Tuesday, 12/25/2001 6:36:03 PM

Tuesday, December 25, 2001 6:36:03 PM

Post# of 54401
Stockscores rules (from an email)

1. There Are No Blue Chips - once upon a time, the largest
companies
in the world could be trusted to grow and prosper, and investors could
count on a return on their investment. This year, Enron, the sixth
largest
company in the US, went bankrupt. General Electric, the largest company
in
the world at one time has lost half of its value from earlier in the
year,
Nortel, the largest company in Canada, is now about 80% lower than
where it
started 2001. Have no faith in established names.

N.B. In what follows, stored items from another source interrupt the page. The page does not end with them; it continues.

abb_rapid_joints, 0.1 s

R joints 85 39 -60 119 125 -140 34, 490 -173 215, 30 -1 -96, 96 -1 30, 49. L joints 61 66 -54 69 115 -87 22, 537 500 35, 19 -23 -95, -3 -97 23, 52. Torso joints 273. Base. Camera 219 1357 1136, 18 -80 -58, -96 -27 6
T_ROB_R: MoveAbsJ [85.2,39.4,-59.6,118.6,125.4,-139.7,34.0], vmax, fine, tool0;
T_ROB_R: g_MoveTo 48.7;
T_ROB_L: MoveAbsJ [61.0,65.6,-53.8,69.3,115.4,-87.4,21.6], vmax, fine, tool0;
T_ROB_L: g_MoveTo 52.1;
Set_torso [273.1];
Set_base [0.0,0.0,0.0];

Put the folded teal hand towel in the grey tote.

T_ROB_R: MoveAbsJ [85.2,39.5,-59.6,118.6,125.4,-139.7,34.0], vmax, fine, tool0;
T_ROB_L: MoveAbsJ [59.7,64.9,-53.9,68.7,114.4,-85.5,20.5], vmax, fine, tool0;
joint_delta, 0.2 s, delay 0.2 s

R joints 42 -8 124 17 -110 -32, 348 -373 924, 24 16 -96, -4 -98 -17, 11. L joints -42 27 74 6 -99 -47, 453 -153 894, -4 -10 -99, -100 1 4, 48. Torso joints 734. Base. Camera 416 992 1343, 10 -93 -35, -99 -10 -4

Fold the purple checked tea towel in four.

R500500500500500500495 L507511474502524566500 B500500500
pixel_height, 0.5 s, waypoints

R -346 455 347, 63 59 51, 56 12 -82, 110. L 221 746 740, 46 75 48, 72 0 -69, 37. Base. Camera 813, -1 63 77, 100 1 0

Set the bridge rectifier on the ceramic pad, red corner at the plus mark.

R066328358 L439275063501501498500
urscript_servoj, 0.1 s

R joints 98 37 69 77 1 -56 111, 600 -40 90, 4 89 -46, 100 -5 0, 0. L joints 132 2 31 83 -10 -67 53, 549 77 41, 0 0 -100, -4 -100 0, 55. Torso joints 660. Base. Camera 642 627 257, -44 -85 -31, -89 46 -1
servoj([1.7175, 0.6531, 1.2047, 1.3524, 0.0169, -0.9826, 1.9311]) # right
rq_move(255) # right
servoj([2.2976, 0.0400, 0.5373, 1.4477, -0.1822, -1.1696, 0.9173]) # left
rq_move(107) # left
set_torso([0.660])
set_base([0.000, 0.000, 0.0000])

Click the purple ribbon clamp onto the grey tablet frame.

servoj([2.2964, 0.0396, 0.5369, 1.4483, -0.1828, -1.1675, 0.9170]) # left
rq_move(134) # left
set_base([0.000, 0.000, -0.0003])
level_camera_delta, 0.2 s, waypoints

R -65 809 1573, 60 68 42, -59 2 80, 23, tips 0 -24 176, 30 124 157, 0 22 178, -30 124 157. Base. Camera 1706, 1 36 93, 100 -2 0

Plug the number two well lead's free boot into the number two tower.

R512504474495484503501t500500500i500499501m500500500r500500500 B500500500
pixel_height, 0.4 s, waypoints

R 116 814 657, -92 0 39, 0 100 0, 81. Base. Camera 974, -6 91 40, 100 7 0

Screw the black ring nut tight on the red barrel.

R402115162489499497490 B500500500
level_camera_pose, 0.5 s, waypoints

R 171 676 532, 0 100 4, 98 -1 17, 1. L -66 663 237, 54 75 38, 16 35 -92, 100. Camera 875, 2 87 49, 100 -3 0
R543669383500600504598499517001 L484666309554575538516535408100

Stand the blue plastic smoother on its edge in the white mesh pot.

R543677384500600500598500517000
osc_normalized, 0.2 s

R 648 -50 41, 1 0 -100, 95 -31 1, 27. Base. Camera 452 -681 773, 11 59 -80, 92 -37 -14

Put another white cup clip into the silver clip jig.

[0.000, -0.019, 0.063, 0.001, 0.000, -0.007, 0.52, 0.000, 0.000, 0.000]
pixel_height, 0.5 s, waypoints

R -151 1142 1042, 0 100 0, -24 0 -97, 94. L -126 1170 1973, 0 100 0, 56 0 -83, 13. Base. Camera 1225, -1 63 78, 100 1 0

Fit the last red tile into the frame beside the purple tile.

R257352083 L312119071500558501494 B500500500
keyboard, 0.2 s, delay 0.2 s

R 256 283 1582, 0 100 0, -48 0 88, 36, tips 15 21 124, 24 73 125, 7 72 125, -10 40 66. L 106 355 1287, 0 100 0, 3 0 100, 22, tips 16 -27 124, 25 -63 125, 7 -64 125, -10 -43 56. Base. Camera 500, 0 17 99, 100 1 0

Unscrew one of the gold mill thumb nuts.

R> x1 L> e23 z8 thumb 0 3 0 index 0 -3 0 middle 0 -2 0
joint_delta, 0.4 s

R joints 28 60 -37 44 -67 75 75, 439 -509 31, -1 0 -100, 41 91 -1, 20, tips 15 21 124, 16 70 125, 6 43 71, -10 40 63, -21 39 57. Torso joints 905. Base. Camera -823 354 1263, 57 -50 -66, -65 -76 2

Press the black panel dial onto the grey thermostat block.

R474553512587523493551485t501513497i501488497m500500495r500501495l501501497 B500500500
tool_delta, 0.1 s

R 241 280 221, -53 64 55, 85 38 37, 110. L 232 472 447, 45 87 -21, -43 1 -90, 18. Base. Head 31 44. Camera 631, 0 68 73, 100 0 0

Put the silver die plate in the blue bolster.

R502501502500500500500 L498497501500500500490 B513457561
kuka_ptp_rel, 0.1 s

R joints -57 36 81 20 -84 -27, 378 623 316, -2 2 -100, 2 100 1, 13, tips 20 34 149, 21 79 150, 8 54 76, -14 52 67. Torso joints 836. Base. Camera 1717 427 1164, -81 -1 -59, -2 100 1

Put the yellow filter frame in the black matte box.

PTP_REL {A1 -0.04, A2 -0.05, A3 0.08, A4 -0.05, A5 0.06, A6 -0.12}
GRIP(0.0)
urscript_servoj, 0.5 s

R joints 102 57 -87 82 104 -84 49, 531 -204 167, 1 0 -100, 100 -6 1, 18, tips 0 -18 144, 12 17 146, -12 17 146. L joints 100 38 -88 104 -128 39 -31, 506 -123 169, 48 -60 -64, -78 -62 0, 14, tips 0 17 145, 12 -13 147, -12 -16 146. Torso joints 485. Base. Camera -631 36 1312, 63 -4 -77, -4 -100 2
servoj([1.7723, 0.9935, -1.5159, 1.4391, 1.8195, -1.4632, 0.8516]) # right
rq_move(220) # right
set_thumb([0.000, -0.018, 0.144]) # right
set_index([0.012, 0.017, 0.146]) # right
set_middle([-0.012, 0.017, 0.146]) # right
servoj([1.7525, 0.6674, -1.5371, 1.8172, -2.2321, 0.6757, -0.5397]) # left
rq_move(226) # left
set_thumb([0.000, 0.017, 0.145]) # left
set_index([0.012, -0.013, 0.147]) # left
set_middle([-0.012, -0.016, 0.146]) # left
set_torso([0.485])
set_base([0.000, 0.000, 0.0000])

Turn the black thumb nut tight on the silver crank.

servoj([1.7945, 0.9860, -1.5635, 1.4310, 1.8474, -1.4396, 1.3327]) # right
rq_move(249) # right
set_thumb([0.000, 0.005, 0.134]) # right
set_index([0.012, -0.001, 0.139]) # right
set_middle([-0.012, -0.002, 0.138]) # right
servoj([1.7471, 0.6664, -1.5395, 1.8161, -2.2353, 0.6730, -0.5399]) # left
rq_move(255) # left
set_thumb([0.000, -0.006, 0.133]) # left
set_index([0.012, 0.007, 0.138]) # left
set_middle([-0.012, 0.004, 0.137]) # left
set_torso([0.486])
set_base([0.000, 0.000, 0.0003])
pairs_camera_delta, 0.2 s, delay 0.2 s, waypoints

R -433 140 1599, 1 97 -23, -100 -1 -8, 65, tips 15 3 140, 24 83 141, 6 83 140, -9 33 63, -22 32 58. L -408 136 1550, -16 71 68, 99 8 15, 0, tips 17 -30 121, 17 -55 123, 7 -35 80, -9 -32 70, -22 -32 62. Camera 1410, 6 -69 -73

2. Don't Consider Stocks with a Sentiment Stockscore of less than
60 -
this simple rule would have kept you out of the balance of the
downslide of
this years many disaster stocks. Take a look at 24 month charts for
companies like Yahoo (YHOO), Lucent (LU), AT&T (T) or Nortel (T.NT, NT)
for
evidence of this.

3. The Stock Market is Not Fair - access to information is not the
same for all investors; there is always someone who knows more than the
rest of us and they have an advantage. To be successful, you have to
use
the tools and methods of Stockscores.com to determine what the well
informed are doing in the market.

4. Buy and Hold is Old - most of the time, most stocks stumble
along
with the rest of the market. It is only during periods of significant
fundamental change that stocks can dramatically outperform the market.
To
beat the stock market, you have to play these stocks at these times,
which
tend to be quite short in term. A more active approach takes advantage
of
market volatility.

5. You Must Manage Risk by Limiting Losses - before you buy a
stock,
plan to lose. Plan your exit point and stick to it. You can not be
right on
every investment you make, but if you can limit losses when you are
wrong,
you can be successful over the longer term.

6. Don't Listen to the Media - the media, for the most part, is
reactionary. The stock market predicts the future economic reality.
That
means the media is usually one step behind. When the headlines are
about
how great things are, dance close to the exit door. When the media
talks of
gloom and doom, look for a dance partner.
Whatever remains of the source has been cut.